Bitpoint reportedly identified an unauthorized outflow of cryptocurrency from the platform. The team was quick to suspend all its services immediately, maintaining that they are working hard to uncover the cause, identify the outflow and minimize the damage as well.
It was further revealed that among the lost funds, 2.5 billion yen, which is equal to $23 million, belonged to the platform’s customers. Meanwhile, one billion yen, which is $9.2 million, of the stolen funds belonged to the exchange.
A report by Bloomberg suggests that Bitpoint’s parent company Remixpoint’s shares plunged 19 percent to their daily lower limit and they “remained untraded in Tokyo as of 1:44 p.m. on a glut of sell orders”.
As per the reports, only the company’s hot wallets were compromised that contained the aforementioned cryptocurrencies whereas the cold wallets of the Tokyo-based exchange are said to be unaffected by the hack. No further details about the hack have been shared by Bitpoint as of yet.
Cryptocurrency exchanges in Japan were just on the heels of recovering from the rough patch that they had been going through because of the tight inspections and obligations of the Financial Services Agency (FSA), Japan’s top financial watchdog. The Japanese law requires companies that are interested in operating crypto exchanges to register with the FSA.
According to reports, as of now 19 registered platforms are operating in Japan, among which 16 were approved back in 2017 while the remaining three managed to acquire the approval only this year. The FSA held off on all the approvals in the previous year, making 2018 particularly tough on cryptocurrency exchanges in the region.
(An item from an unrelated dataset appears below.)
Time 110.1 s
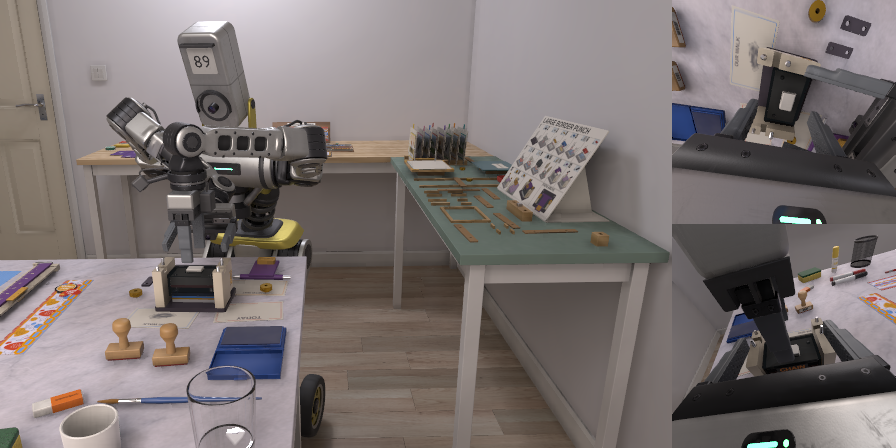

Interestingly enough, the freshly hacked Bitpoint was one of the exchanges which received registration early on in September 2017. However, prior to the hack the exchange was reportedly served a business improvement order by FSA during the agency’s inspection drive. In addition to Bitpoint, several other crypto exchanges bore the brunt of FSA’s investigations, including one of the country’s largest crypto exchanges by trading volume, Bitflyer.
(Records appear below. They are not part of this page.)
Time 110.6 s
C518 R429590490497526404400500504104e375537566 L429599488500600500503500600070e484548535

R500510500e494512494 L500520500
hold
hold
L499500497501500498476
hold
Bitflyer, after freezing its services for a year, resumed its operations only recently, on July 3. Very much like Bitpoint, the platform received a business improvement order from the FSA, hence it voluntarily suspended its services. Upon resuming its operations, the company wrote:
Voluntarily suspended new account creation in order to reconfirm the identity of our existing customers and strengthen our internal management structure. We would like to announce that new account creation has resumed
In addition to that, Fisco cryptocurrency exchange, which is famous for acquiring the registered crypto exchange Zaif, also received an administrative order, after it got hacked September last year. The reason behind the administrative order, according to the agency, was that the management did not recognize the importance of legal compliance thus leading to a number of legal violations. FSA further explained:
There have been problems with the company’s business management system … [and] also problems in the risk management system for money laundering and terrorist financing, and the external management system such as outsourcing management system.
Cielo EX Ltd. is another exchange that has received multiple warnings from the FSA. This one, however, seems rightfully so as the exchange is known for providing services to Japanese residents without authorization. The platform offers the trading of several cryptocurrencies including BTC and Asobi Coin (ABX).
On the bright side, just earlier on Monday, the FSA revealed that about 110 exchanges showed interest in the Japanese market and several of them are in “various stages of registration”. And that is why the Bitpoint hack comes at an inconvenient time; it could jeopardize other exchanges as FSA will be on its toes yet again.
Today’s hack of the Japanese crypto exchange marks 2019’s sixth breach following the $40 million hack of top crypto exchange Binance and more recently the $5 million hack of the Singaporean crypto exchange, Bitrue. According to The Block’s research, the total amount ever stolen from cryptocurrency exchanges now stands at nearly $1.39 billion.